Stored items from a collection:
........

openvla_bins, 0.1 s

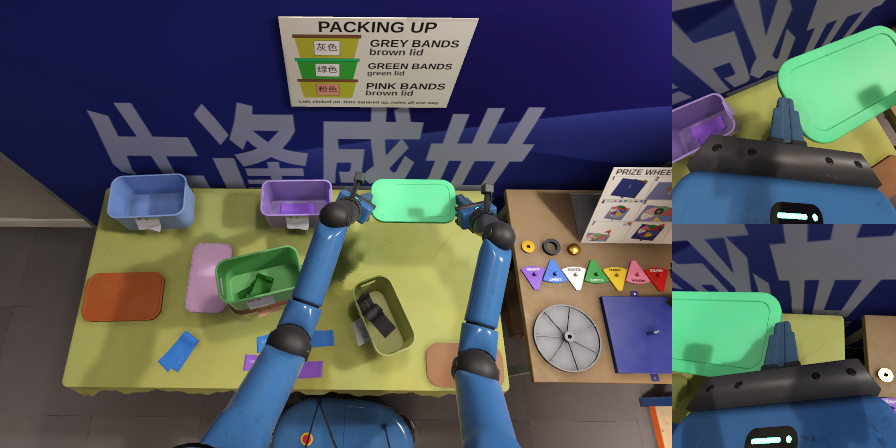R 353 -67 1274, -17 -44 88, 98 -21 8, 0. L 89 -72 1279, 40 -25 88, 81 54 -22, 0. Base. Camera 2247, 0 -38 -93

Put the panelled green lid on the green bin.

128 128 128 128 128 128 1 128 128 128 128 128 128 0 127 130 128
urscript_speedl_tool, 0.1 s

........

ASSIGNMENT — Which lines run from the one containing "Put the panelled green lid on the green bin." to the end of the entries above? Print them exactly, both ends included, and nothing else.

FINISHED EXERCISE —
Put the panelled green lid on the green bin.

128 128 128 128 128 128 1 128 128 128 128 128 128 0 127 130 128
urscript_speedl_tool, 0.1 s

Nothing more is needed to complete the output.